El dolor es una señal de alerta que no podemos desatender porque -valga la tautología- nos va a doler más. Claro, podemos hacer el intento; podemos engañarnos a nosotros mismos. Y a veces es hasta necesario hacerlo. Piénsese, por ejemplo, en los pacientes terminales que recurren al cannabis para enmascarar su dolor; otros, en cambio, recurren a otras sustancias -como el alcohol- para enfrentarse a otro tipo de dolores. Pero, querámoslo o no, el dolor siempre va a estar ahí.

Hay que lamentar en ese sentido que vivamos en una época tan obsesionada con negar el dolor. Hacemos todo para que la vida no duela; como si pudiéramos hacer de ella una suerte de leche deslactosada o de café descafeinado. Perdemos de vista que, sin dolor, no tendríamos cómo identificar lo que es bueno y lo que es malo para nuestro propio cuerpo.

Y en ese camino para negar el dolor hemos llegado a causarnos más dolor. Piensen, por ejemplo, en la crisis de los opiáceos en los Estados Unidos, causada por el afán de las farmacéuticas de que el mundo entero se atiborrara con sus pastillas para el dolor.

El dolor -hay que recordarlo- es parte esencial de lo que somos. De hecho, no sentir dolor es más bien producto de mutaciones genéticas; como, por ejemplo, la de Jo Cameron, una escocesa que no siente dolor ni ansiedad debido a una mutación y cuyo caso abre las puertas a un futuro mundo sin dolor. Uno que, de nuevo, nos llevaría rápidamente a los excesos y a una mayor degradación. No es descabellado, por ejemplo, ver al calentamiento global como un caso de dolor a nivel planetario. Uno al que nos empecinamos en negar.

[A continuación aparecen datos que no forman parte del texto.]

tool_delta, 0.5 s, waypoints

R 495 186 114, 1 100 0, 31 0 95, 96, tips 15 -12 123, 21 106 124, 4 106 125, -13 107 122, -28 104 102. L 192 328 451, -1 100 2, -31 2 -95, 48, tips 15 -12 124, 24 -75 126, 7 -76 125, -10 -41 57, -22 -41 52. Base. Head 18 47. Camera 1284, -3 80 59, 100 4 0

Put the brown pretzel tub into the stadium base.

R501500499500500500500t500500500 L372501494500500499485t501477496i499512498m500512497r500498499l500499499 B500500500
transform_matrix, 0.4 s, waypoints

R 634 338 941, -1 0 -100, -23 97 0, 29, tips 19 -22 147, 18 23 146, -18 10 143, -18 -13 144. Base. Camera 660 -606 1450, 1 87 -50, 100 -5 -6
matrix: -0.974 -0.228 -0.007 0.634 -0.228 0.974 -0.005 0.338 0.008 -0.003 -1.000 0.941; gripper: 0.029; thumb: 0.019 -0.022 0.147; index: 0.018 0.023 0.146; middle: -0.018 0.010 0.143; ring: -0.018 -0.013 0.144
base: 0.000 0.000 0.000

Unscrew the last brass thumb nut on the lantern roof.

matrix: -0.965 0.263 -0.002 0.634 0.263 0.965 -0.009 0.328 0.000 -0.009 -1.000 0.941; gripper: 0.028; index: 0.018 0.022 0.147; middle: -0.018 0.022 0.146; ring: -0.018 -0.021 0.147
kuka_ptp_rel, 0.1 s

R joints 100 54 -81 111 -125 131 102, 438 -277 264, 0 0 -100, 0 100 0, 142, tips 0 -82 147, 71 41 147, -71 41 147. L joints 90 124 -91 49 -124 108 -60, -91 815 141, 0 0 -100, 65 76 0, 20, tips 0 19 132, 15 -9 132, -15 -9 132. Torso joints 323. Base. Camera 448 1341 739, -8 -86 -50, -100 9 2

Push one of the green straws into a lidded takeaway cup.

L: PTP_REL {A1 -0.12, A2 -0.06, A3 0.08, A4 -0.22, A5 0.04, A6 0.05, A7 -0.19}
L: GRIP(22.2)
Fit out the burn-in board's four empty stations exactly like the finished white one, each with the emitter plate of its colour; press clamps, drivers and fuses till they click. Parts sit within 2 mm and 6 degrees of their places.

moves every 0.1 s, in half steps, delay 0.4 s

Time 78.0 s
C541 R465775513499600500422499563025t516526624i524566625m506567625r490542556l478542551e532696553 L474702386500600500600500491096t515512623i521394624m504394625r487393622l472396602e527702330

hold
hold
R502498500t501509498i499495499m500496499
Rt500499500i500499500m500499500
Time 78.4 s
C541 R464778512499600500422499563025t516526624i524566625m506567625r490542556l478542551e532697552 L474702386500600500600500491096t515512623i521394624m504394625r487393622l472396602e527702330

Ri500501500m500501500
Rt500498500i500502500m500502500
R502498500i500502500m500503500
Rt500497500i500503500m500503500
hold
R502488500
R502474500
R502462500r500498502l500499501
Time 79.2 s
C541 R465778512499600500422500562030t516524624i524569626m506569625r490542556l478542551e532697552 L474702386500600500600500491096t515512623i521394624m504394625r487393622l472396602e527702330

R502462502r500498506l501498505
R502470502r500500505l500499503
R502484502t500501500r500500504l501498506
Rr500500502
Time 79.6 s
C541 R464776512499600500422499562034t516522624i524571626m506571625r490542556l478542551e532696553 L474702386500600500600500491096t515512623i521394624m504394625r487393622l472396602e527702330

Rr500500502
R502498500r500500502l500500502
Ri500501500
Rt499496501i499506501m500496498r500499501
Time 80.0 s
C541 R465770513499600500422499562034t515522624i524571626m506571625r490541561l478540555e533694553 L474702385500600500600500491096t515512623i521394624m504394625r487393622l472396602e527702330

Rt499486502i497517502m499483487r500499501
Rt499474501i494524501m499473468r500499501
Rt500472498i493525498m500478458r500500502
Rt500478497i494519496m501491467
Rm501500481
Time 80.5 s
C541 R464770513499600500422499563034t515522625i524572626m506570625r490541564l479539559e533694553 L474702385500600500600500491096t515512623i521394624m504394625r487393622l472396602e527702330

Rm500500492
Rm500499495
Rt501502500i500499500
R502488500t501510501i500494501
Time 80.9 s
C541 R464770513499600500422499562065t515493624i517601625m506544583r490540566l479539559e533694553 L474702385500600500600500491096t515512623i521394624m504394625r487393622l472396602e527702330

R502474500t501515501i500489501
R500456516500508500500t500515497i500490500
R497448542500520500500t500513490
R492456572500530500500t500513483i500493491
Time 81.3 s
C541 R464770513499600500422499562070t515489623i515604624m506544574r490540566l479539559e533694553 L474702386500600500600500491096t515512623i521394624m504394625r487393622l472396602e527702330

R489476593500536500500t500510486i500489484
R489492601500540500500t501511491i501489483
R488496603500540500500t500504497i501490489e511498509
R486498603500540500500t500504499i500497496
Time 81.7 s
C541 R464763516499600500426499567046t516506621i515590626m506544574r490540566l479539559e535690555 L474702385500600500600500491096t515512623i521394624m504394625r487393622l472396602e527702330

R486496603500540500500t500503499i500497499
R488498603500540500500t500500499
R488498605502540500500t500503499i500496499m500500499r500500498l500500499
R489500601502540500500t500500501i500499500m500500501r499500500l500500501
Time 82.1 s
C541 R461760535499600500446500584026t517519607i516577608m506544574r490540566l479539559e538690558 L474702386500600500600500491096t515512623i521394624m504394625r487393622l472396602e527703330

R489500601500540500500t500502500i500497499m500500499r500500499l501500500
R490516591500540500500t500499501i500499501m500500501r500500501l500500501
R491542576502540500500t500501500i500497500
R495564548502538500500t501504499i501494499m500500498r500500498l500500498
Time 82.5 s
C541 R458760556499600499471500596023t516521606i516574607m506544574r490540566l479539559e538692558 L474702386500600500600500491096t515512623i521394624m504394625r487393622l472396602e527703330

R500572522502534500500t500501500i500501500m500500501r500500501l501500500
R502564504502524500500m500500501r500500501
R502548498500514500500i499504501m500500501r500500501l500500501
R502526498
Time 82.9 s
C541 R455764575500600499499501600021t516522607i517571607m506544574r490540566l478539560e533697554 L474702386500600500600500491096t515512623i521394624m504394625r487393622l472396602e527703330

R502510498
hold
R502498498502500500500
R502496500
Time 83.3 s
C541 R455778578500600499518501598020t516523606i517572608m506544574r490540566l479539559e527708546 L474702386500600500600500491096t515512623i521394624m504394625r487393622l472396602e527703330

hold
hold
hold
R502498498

Al final, un mundo sin dolor no es algo deseable. En mi propio caso, ha sido el dolor el que me ha permitido transformarme. Me explico:

Después de la pandemia empecé a tener problemas de sueño: me levantaba temprano en la mañana y ya no me podía dormir. Hice de todo -yoga, ejercicio, más ejercicio, ir al siquiatra, etcétera- y aunque en un momento lamenté mi suerte -el típico por qué me pasa esto a mí-, llegué a entender que ese dolor me había obligado a dejar atrás mi zona de confort y a embarcarme en prácticas mucho más sanas.

Ahora cada que duermo mal, siento que es el cuerpo avisándome que me estoy desviando del camino y que debo volver. Es decir, podría lamentarme de mi cuerpo que ya no es el de un veinteañero, pero he optado por escucharlo; ojo: eso no significa acolitarle todo lo que me dice; es ahí donde entra la conciencia, que es la que puede discriminar qué tomar del mensaje que me está dando mi cuerpo y qué no. Por eso mismo, no se trata de romantizar el dolor o de volverse adicto al dolor, que es algo cada vez más común. No. Se trata, de nuevo, de escuchar lo que este nos quiere decir.

En este momento, el dolor ha aparecido una vez más para decirme fuerte y claro que debo enfocarme. Me han empezado a doler los dedos y otras partes del cuerpo y temo que pueda ser una hipertensión. No he ido al médico -debería, yo sé- porque no he tenido el tiempo suficiente. (Por eso mismo publico esta entrada un miércoles y no un lunes, como es habitual).

Sin embargo, sin ser yo un médico, hay partes del mensaje que puedo entender. Por ejemplo: que estoy fumando mucho, que estoy comiendo mal y que soy presa del sedentarismo. Todos esos son comportamientos que debo cambiar y que no cambiaría si no fuera por el dolor que siento. Porque, como se lo escuché alguna vez a alguien, las drogas son drogas porque son ricas; de la misma forma, los comportamientos poco saludables son comunes porque tienen una cierta carga de placer.

Hay que agradecer, entonces, que tenemos un cuerpo que puede sentir dolor y una conciencia que sabe qué hacer cuando el dolor aparece. Debemos dejar de quejarnos de que nuestros cuerpos ya no sean tan capaces; el tiempo pasa para todos. Pero lo peor que podemos hacer es seguir por la vida como si ese dolor no existiera. No, ahí está, míralo y escúchalo: tiene algo que decirte.